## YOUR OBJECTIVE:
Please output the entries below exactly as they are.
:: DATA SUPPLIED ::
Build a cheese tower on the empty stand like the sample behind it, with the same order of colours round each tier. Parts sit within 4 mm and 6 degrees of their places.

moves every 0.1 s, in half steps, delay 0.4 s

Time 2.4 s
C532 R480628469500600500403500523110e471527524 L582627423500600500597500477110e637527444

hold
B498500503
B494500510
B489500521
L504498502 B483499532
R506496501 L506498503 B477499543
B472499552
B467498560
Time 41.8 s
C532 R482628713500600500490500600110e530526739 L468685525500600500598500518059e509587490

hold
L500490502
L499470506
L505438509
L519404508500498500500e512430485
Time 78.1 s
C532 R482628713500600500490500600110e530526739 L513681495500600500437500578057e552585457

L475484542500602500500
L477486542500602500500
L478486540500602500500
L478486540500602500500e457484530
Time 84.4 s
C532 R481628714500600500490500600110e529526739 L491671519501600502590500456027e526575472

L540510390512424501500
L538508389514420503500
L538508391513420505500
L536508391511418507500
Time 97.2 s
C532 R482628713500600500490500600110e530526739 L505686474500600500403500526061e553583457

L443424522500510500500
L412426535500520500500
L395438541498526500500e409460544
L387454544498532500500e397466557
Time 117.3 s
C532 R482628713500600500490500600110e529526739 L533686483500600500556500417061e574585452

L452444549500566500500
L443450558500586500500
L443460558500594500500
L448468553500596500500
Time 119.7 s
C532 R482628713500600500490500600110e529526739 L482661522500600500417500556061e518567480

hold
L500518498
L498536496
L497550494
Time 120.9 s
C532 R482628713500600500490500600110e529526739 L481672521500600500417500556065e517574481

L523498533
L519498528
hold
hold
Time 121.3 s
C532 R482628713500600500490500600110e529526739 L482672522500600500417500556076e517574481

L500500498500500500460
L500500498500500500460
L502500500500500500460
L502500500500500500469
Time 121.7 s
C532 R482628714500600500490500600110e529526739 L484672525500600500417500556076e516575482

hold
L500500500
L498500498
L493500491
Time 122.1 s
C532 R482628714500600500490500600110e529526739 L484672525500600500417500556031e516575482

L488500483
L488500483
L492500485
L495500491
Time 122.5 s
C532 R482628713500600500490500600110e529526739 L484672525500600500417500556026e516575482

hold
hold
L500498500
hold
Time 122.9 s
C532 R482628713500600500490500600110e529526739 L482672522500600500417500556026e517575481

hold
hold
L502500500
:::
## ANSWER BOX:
Build a cheese tower on the empty stand like the sample behind it, with the same order of colours round each tier. Parts sit within 4 mm and 6 degrees of their places.

moves every 0.1 s, in half steps, delay 0.4 s

Time 2.4 s
C532 R480628469500600500403500523110e471527524 L582627423500600500597500477110e637527444

hold
B498500503
B494500510
B489500521
L504498502 B483499532
R506496501 L506498503 B477499543
B472499552
B467498560
Time 41.8 s
C532 R482628713500600500490500600110e530526739 L468685525500600500598500518059e509587490

hold
L500490502
L499470506
L505438509
L519404508500498500500e512430485
Time 78.1 s
C532 R482628713500600500490500600110e530526739 L513681495500600500437500578057e552585457

L475484542500602500500
L477486542500602500500
L478486540500602500500
L478486540500602500500e457484530
Time 84.4 s
C532 R481628714500600500490500600110e529526739 L491671519501600502590500456027e526575472

L540510390512424501500
L538508389514420503500
L538508391513420505500
L536508391511418507500
Time 97.2 s
C532 R482628713500600500490500600110e530526739 L505686474500600500403500526061e553583457

L443424522500510500500
L412426535500520500500
L395438541498526500500e409460544
L387454544498532500500e397466557
Time 117.3 s
C532 R482628713500600500490500600110e529526739 L533686483500600500556500417061e574585452

L452444549500566500500
L443450558500586500500
L443460558500594500500
L448468553500596500500
Time 119.7 s
C532 R482628713500600500490500600110e529526739 L482661522500600500417500556061e518567480

hold
L500518498
L498536496
L497550494
Time 120.9 s
C532 R482628713500600500490500600110e529526739 L481672521500600500417500556065e517574481

L523498533
L519498528
hold
hold
Time 121.3 s
C532 R482628713500600500490500600110e529526739 L482672522500600500417500556076e517574481

L500500498500500500460
L500500498500500500460
L502500500500500500460
L502500500500500500469
Time 121.7 s
C532 R482628714500600500490500600110e529526739 L484672525500600500417500556076e516575482

hold
L500500500
L498500498
L493500491
Time 122.1 s
C532 R482628714500600500490500600110e529526739 L484672525500600500417500556031e516575482

L488500483
L488500483
L492500485
L495500491
Time 122.5 s
C532 R482628713500600500490500600110e529526739 L484672525500600500417500556026e516575482

hold
hold
L500498500
hold
Time 122.9 s
C532 R482628713500600500490500600110e529526739 L482672522500600500417500556026e517575481

hold
hold
L502500500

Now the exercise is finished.